Uno de los dramas más patéticos del hombre es el abismo que suele mediar entre el propósito y el cumplimiento: «Pretendemos ofrecer una serie española que aporte un granito de buen gusto, otro de cultura, otro de prestigio ... », dice Natalia Figueroa que le dijeron hace año y medio los que han acabado sacando ese bodrio inmundo y grosero hecho contextos del Quijote que se está echando por la televisión. Pero el artículo de Figueroa (Abc, 21-2-80) no se contenta con celebrar a los autores, sino que se extiende en enumerar y encarecer toda una serie de espléndidos beneficios culturales que ya, sin haber terminado siquiera las entregas, se estarían manifestando por ahí como efectos de la joya. Entre esos beneficios, el más inexplicable y pintoresco es tal vez el siguiente: «Cuando terminen los 52 episodios de que consta la serie, un montón de españoles podrán decir que conocen la historia del Caballero de la Mancha.
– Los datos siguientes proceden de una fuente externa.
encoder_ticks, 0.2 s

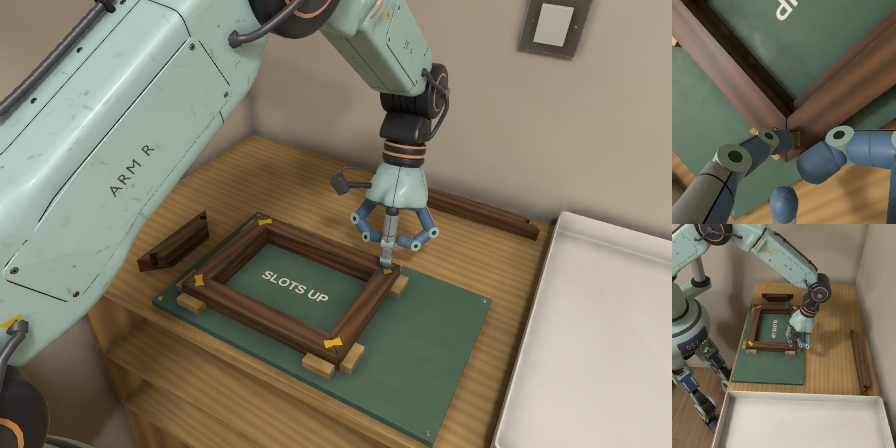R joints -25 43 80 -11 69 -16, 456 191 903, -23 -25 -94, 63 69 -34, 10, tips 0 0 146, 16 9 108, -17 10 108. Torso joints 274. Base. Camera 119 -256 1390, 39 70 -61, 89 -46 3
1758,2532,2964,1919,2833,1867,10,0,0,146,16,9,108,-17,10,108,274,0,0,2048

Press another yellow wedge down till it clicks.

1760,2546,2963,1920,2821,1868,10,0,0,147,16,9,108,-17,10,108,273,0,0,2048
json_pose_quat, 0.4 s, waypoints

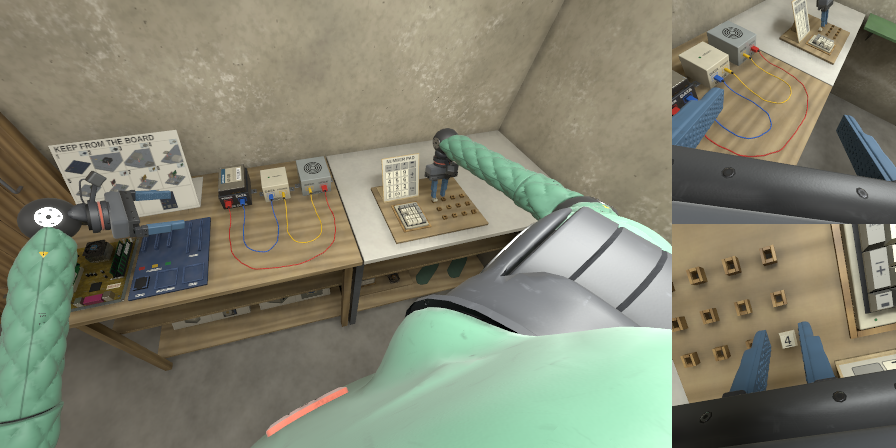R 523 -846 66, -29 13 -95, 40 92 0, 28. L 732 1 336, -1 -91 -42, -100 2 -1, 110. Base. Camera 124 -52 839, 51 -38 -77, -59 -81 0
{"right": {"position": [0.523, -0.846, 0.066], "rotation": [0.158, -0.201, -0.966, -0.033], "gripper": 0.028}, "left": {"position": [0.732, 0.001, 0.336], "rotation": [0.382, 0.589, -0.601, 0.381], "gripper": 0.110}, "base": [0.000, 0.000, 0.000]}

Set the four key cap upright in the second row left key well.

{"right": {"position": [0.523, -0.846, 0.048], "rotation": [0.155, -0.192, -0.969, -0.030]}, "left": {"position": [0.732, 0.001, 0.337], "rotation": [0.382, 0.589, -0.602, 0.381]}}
Podrán decirlo.... sin mentir. » Aun dejando a un lado lo extremamente discutible de tal afirmación y pasándola por buena, ¿para qué coños, me pregunto yo, puede nadie en el mundo necesitar poder decir que conoce el Quijote, sin que sea mentira, o incluso siéndolo, si se me apura?Por otra parte, confiaba yo en que después de lo que le pasó al pobre don Ramón Menéndez Pidal, cuando hubo de verse avalando y acreditando a pleno cartelón de nombre y apellidos aquel increíble Mio Cid, de Samuel Bronston, todos los académicos habrían escarmentado de una vez por todas en cabeza ajena para no dejarse engatusar ni llevar de la nariz por el primer industrial de la cultura, siempre dispuesto a aprovecharse de la inocencia de los sabios y capaz de dejar el prestigio mejor fundado a la altura del betún; pero ahora veo que todo un don Guillermo Díaz-Plaja, en quien los de mi edad (o «de mi generación», como diría un periodista) hemos mamado, como el otro que dice, las letras castellanas -aunque empiezo a dudar muy seriamente si bien o mal mamadas-, es el que sale por fiador de la nueva piececita, que no deja cosa humana ni divina por estropear.

Y si a este desliz de alcance ultramarino le sumamos la actuación senatorial de los académicos Marías y Cela cuando la Constitución -donde en verdad supieron hacerse acreedores a una buena tanda de palos-, habrá que echarse las manos a la cabeza y prepararse a morir, a poco cierto que sea que la dignidad de la lengua y de las letras patrias depende en alguna medida de la Real Academia y de sus miembros. Vista, así pues, la inoperancia -si es que no ineptitud- de las, por así decirlo, «instituciones naturales» de la cultura, el cometido de cortar de raíz abominaciones tan contraculturales y -¿por qué no decirlo?- antiespañolas, como este don Quijote-Naranjito, es una pelota que se va rodando ella solita hasta los mismísimos pies de quien tanto ha propugnado y propalado la «subsidiariedad» como criterio rector de las funciones de su ministerio y que ahora no tendría más que disparar la bota y arrearle al infecto engendro un chupinazo que lo mande a aterrizar en Disneylandia, donde, sin duda, ha de estar mejor que aquí. Sería erróneo e insuficiente concebir la subsidiariedad únicamente como apoyo económico y no también como refuerzo moral o incluso físico cuando una institución de la cultura -siempre, por naturaleza, delicada y débil- se ve sobrepasada por fuerzas más prepotentes y desconsideradas. Por lo demás, el asunto es de los que se atraviesan como el Hic Rhodus, hic salta! del que depende por entero el que un flamante ministro adquiera un mínimo de credibilidad ante el público (aunque podríamos hasta estimárselo como un aceptable debut de su mandato). Esperamos, pues, sin falta, ver a Cervantes y a sus aficionados -ignorantes o no- muy pronto libres y vengados de semejante afrenta.